If the equation x squared minus bx + q = 0 and x squared minus x + b = 0 have a common road and the second equation has equal roots then?

1 Answer
Jun 14, 2018

b=1/4, q=-1/8

Explanation:

The question isn't clearly phrased. I think what's being asked is:

Take the two-equation system x^2-bx+q=0 and x^2-x+b=0. If we know that the two equations have a common root, and that the second equation has two identical roots, then deduce b and q.

If the second equation has two equal roots, then it's of the form (x-alpha)^2=0, where the root is alpha. This multiplies out as
x^2-2alphax+alpha^2=0. Comparing this to the above second equation, we see that 2alpha=1 from the first coefficient (so alpha=1/2), and that alpha^2=b from the second coefficient (so b=1/4). Thus the second equation is x^2-x+1/4=0, or, factorised, (x-1/2)^2=0.

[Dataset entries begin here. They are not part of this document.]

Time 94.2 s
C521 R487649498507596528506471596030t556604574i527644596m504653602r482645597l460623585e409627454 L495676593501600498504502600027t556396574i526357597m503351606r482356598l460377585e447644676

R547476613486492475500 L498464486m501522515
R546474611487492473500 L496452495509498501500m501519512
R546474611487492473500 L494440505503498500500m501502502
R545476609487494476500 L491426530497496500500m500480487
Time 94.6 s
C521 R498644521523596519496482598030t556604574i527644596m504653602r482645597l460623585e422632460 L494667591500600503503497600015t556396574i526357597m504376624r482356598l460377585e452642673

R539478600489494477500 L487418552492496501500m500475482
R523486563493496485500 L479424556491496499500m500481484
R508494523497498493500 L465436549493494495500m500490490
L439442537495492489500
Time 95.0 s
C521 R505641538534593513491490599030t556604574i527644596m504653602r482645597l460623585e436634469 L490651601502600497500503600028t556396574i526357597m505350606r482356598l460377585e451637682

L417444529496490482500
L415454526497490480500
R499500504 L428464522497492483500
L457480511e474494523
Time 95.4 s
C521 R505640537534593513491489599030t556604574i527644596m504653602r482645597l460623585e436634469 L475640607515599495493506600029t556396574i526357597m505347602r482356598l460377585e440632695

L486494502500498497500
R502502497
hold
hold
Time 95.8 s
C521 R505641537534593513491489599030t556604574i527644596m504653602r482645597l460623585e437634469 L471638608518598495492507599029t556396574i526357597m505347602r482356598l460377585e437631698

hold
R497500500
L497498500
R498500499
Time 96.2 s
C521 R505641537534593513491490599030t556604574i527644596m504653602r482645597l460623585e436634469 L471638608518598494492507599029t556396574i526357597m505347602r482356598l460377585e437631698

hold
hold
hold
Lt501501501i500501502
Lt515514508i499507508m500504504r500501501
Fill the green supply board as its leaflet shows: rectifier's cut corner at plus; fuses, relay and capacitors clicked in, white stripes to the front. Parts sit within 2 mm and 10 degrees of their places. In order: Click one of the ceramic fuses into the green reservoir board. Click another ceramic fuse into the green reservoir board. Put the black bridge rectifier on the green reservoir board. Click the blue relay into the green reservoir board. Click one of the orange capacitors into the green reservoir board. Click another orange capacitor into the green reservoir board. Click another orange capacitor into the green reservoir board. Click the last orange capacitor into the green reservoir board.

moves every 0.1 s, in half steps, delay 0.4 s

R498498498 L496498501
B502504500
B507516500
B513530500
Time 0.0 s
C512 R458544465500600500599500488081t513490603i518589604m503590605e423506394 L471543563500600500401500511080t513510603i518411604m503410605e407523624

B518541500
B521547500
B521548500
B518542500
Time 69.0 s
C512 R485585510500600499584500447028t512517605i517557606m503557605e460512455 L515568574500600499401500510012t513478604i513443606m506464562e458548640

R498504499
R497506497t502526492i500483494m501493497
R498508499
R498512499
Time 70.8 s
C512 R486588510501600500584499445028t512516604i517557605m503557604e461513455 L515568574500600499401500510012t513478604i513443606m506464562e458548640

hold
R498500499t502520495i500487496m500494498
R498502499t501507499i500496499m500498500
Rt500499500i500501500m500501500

If the two equations have a common root, then one of the above roots must be a root of the first equation. But the two above roots are both equal, so we know the shared root is also x=1/2. If the other root is beta, then the equation has the form (x-1/2)(x-beta)=0, which multiplies out as x^2-(beta+1/2)x+1/2beta=0.
The x coefficient lets us deduce beta via beta+1/2=b=1/4. So beta=-1/4. Then we can deduce q from the constant coefficient: q=1/2beta=1/2*(-1/4)=-1/8. Thus the first equation is x^2-1/4x-1/8=0, or, factorised, (x-1/2)(x+1/4)=0.